Machine learning is hard. It’s easy to make innocent mistakes that create nearly unexplainable errors, so a machine learning platform should provide guardrails. Simple checks can go a long way, like ensuring that a transformation which expects integers as input actually receives integers, or that classification models are only used to predict integer target values.
The platform can also attempt to prevent more sophisticated pitfalls. Machine learning engineers may have to deal with highly unbalanced datasets or datasets that contain samples with missing values. They may also neglect to normalize columns with high variance or mistakenly normalize categorical columns. A platform should provide simple mechanisms for upsampling or downsampling unbalanced data and dropping samples with missing data. It should also warn about feature data that may result in suboptimal models (e.g. due to multicollinearity), or models that aren’t converging or are overfitting.
Since it’s difficult to prevent all mistakes, the platform should also provide ample debugging capabilities. Developers need an easy and intuitive way to access all log streams from their workloads, and these logs should be useful not just when the workloads crash. For example, data processing workloads should show samples of raw and transformed data to make it easy to sanity check the code, and model training workloads should show loss and evaluation metrics.
A machine learning platform should only solve the problems that are unique to machine learning engineering, such as running distributed TensorFlow workloads and handling large prediction request loads. A minimalistic platform integrates seamlessly into existing development workflows. Version control systems and code review tools already provide workflows for tracking, sharing, and collaborating among developers. Similarly, text editors and IDEs provide interfaces for editing code. None of this functionality needs to be reinvented.
The platform should be stateless, and all application configuration should be defined by configuration files. This way an application can be fully defined as code, which allows developers to integrate their machine learning applications into many of their existing software development lifecycle workflows, like version control and continuous integration.
It is hard to venture into the world of machine learning without coming across notebooks. Notebooks are useful for fast prototyping and encourage writing well-documented code with helpful visualizations. That being said, a machine learning platform focused on production application deployments should not support them. They encourage software engineering anti-patterns that inhibit developers’ ability to build testable and maintainable software.

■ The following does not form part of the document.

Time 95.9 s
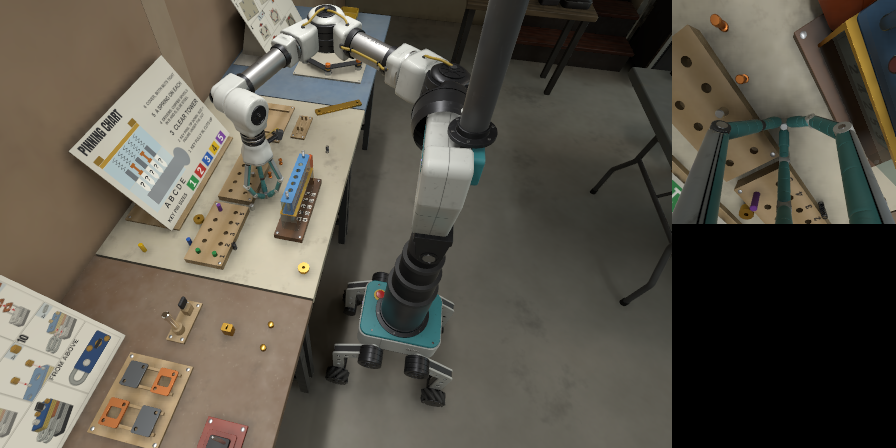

Text editors and IDEs include rich functionality to help developers work more productively and write better code (e.g. code completion and linting are much more readily available in popular text editors than in notebooks). Unlike Python libraries, code in notebooks is harder to abstract and reuse and is harder to reason about because there may be hidden state. In addition, notebooks are generally unfamiliar to developers without a data science background. The growth of the machine learning engineering discipline will be fueled by developers applying software engineering best practices to machine learning code without being encumbered by the current data science tooling.